Netsu Bussei Volume 31, Issue 3

Heat Storage and Release Characteristics of Nanosuspension Storage Material

Almost heat-amount of low temperature (less than 100 °C as hot spring heat and factory-waste-heat) heat-source has been thrown away without using. It is expected that effective utilizing of these heat-sources that have a large quantity of heat. The purpose of this research is phase change characteristic evaluation of the nanosuspension type latent heat storage material. Tetracosane (CH₃(CH₂)₂₂CH₃=338.66, purity>99%, melting point 50.0~53.0°C) is used for dispersion material as a latent heat storage material of nanosuspension. The nanosuspension consists of tetracosane as the dispersed latent heat storage material, the distilled water and the non-ion surfactant. The latent heat storage material is dispersed averaged diameter about 250 nanometers in continuous water phase by an ultrasonic homogenizer. This paper deals with the phase change characteristics that estimated by using differential scanning calorimeter.
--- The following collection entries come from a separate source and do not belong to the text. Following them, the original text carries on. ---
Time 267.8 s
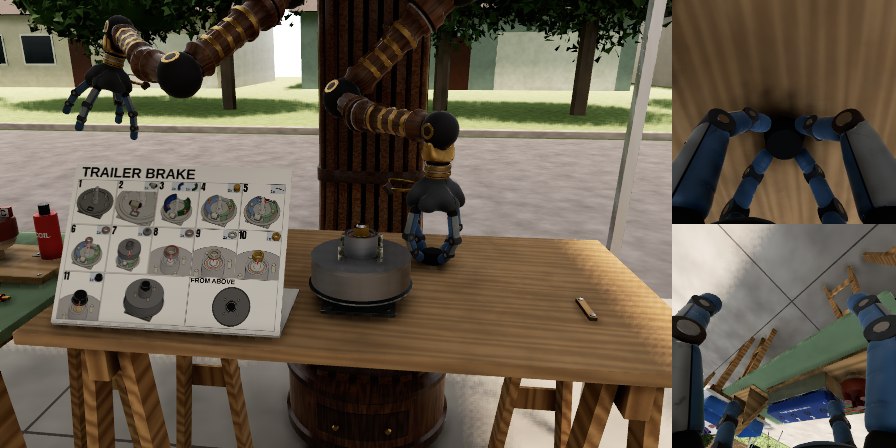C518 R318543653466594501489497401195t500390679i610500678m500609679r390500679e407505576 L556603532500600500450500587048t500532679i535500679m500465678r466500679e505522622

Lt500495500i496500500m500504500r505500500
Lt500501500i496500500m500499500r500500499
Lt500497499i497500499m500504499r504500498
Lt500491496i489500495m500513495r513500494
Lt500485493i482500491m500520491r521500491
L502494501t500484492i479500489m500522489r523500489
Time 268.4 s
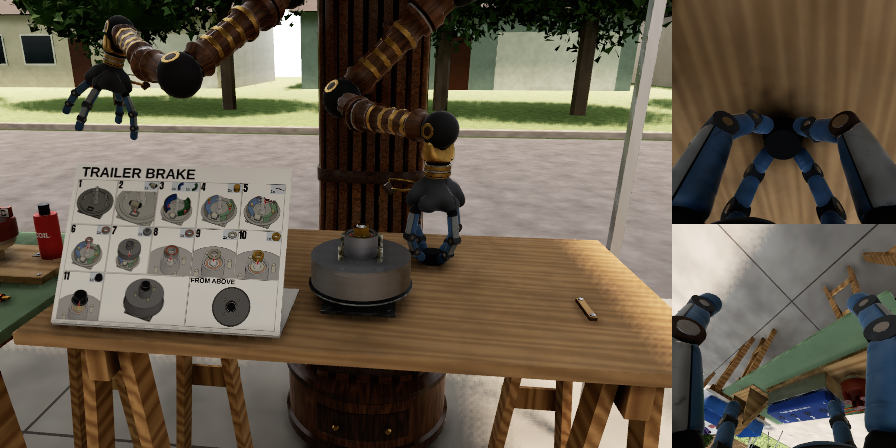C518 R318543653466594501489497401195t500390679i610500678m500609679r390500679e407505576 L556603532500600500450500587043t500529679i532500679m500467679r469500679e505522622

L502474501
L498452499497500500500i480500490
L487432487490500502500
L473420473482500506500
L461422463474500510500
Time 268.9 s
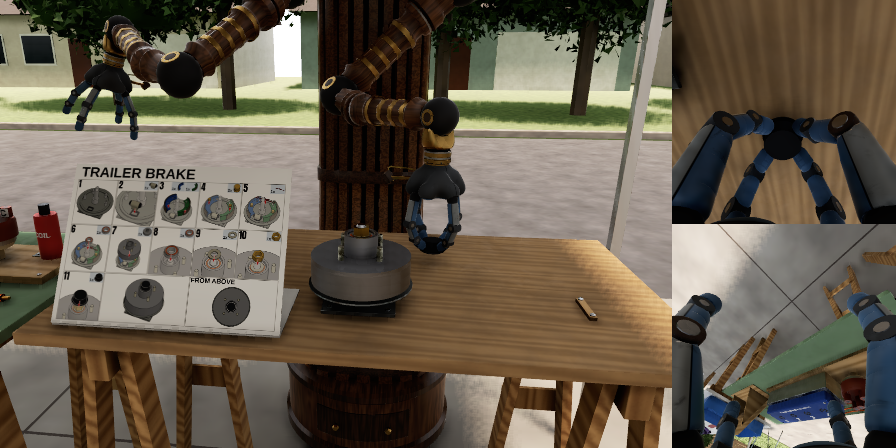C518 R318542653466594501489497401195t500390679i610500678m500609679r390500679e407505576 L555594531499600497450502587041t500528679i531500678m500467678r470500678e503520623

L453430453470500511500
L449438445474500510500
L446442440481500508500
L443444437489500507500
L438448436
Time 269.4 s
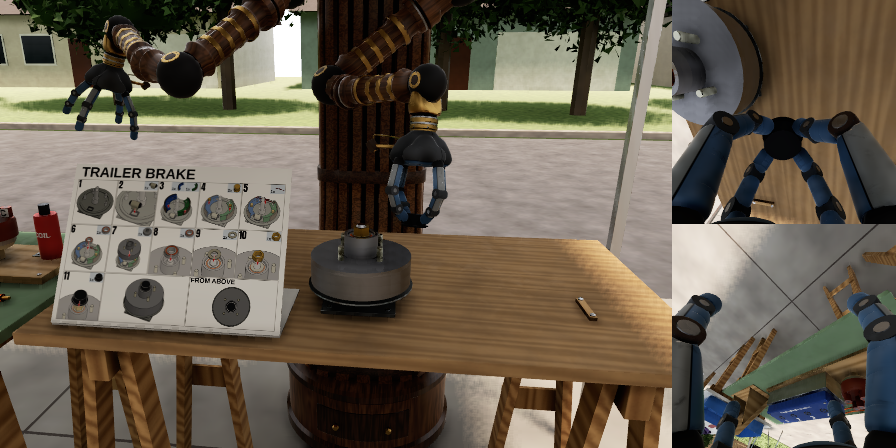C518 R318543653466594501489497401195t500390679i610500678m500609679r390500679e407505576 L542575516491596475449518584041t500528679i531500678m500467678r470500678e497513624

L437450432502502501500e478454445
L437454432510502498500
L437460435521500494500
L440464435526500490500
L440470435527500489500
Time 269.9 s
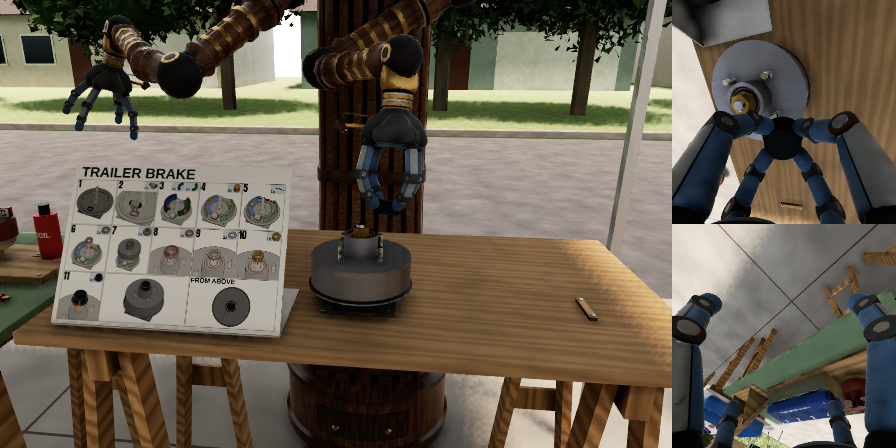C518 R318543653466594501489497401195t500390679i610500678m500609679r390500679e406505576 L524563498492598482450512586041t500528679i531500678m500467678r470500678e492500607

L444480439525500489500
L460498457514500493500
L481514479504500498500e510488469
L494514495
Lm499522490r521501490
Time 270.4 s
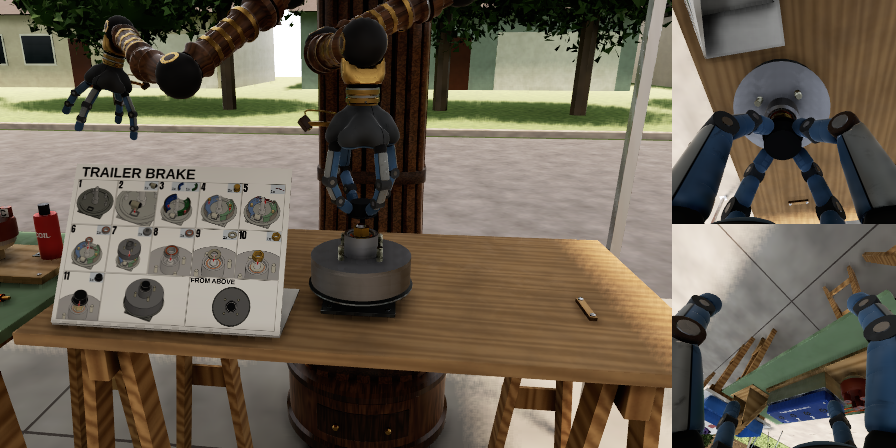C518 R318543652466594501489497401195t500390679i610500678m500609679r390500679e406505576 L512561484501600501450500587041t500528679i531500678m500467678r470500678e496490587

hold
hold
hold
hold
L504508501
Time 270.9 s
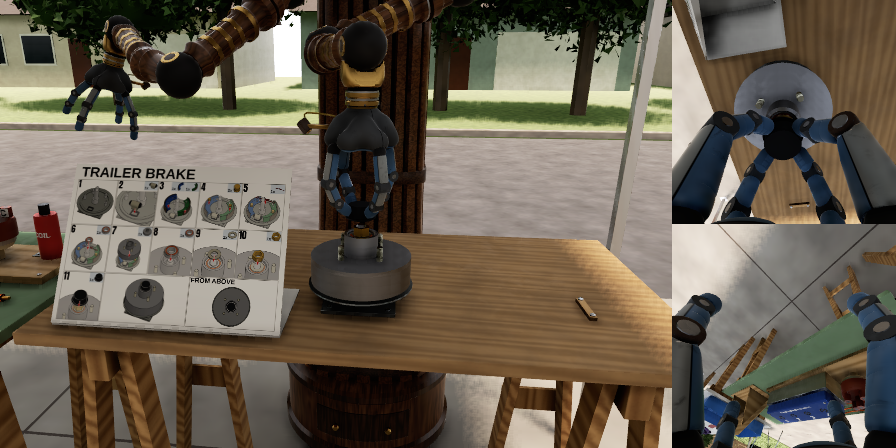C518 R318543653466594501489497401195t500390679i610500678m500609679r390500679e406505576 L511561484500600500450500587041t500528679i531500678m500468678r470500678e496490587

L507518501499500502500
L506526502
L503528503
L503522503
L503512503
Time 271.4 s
The heating or cooling rate of DSC and the mass composition ratio of tetracosane are chosen as experimental parameter. The useful thermopysical properties (specific heat, apparent melting or freezing point, latent heat) are obtained.

Viscosity Evaluation of Nanosuspension Type Latent Heat Storage Material

It is difficult to say that the low temperature heat (50-100 °C, e.g. factory exhaust heat or hot spring) is used effectively at present. Problems in use are unstableness of supply and low temperature, it is desirable to gather up by heat-storage and use it. The purpose of this study is the viscosity evaluation of nanosuspensiton type latent heat storage material. Tetracosane (CH₃(CH₂)₂₂CH₃ = 338.66, purity > 99%, melting point 50.6°C: Ref.) is used for dispersion material as a latent heat storage material of nanosuspension. The nanosuspension consists of tetracosane as the dispersed latent heat storage material, the distilled water and the non-ion surfactant. The latent heat storage material is dispersed averaged diameter about 250 nanometers in continuous water phase by an ultrasonic homogenizer. This paper deals with the viscosity including non-Newtonian characteristics that estimated by using a rotary viscosity meter (ThermoScientific, HAAKE Viscotester550). The measuring ranges are shear rate < 500 1/s and temperature 10-84 °C. Experimental data is adjusted by an exponential law, and useful experimental correlation equations are obtained.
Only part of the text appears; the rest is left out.